2°) Alors que la contradiction entre ses motifs et un chef de son dispositif équivaut à une absence de motifs ; qu'en déclarant irrecevable la demande de la société Variance Technologies en remboursement de la somme de 67 513,68 euros au titre des impôts fonciers après s'être abstenue dans ses motifs de prendre en compte cette somme dans l'évaluation du quantum de l'indemnité d'occupation, ce qui revenait en définitive à faire droit à cette demande de remboursement, la cour d'appel a violé l'article 455 du code de procédure civile.

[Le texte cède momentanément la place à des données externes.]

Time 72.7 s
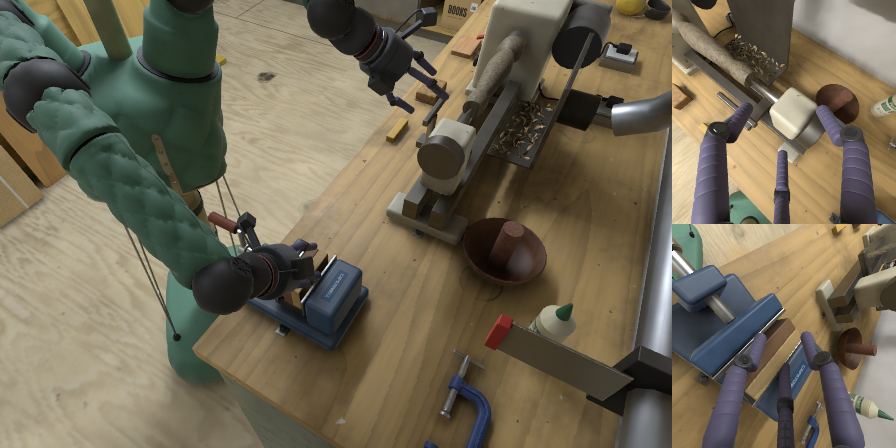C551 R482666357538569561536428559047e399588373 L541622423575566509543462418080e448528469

SECOND MOYEN DE CASSATION :

La société Joiner fait grief à l'arrêt attaqué d'avoir confirmé le jugement prononcé le 27 septembre 2019 par le tribunal de grande instance de La Roche-sur-Yon en ce qu'il l'a déboutée de sa demande en dommages et intérêts pour perte de chance de relouer l'immeuble ;

1°) Alors que le juge ne peut refuser de statuer en se fondant sur l'insuffisance des preuves qui lui sont fournies par les parties ; qu'il doit dès lors procéder à l'évaluation du dommage dont il a constaté l'existence en son principe ; qu'en déboutant la société Joiner de sa demande de dommages et intérêt pour les dégradations causées à son bien et l'impossibilité qui en a découlé pour elle de le relouer au motif qu'à défaut de communication des plans de travaux, elle n'était pas en mesure d'apprécier à quelle date la décision de faire procéder à la démolition de l'immeuble avait été prise (arrêt, p. 7), cependant qu'elle avait constaté l'existence de ces dégradations dont l'ampleur était telle qu'il était impossible pour la société Joiner de conclure un nouveau bail, la cour d'appel a violé les articles 4 et 1240 du code civil ;

2°) Alors que la restitution d'un immeuble qui a fait l'objet de dégradations matérielles cause, par nature, un préjudice dont le propriétaire a droit à réparation ; qu'en écartant la demande d'indemnisation formulée par la société Joiner au titre de ces dégradations matérielles aux motifs que l'immeuble en cause avait été démoli à la fin de l'année 2017, et qu'il n'était pas établi que cette démolition n'avait pas été avancée en raison des dégradations matérielles causées à l'immeuble (arrêt, p. 7), cependant que la seule existence de ces dégradations constituait un préjudice réparable pour la société Joiner, ne serait-ce que pour l'impossibilité de louer son immeuble pour une courte durée entre la restitution et le début des travaux, la cour d'appel, qui n'a pas tiré les conséquences légales de ses propres constatations, a violé l'article 1240 du code civil, ensemble le principe de la réparation intégrale.